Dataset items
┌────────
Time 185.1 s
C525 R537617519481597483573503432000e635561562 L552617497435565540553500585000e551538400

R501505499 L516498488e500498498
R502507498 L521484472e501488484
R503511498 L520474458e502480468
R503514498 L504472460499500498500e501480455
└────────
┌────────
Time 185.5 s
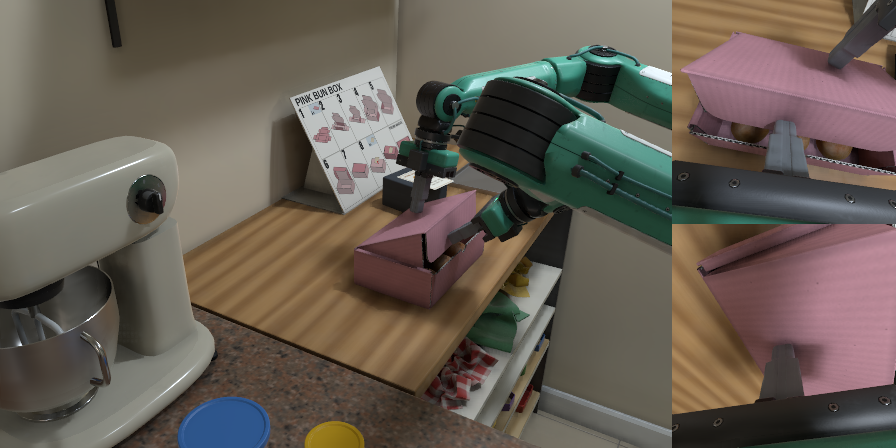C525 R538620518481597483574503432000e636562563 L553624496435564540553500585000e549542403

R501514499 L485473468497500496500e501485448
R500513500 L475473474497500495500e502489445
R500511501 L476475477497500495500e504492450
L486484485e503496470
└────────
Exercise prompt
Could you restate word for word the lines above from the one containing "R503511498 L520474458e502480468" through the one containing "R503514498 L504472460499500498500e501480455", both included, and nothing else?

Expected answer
R503511498 L520474458e502480468
R503514498 L504472460499500498500e501480455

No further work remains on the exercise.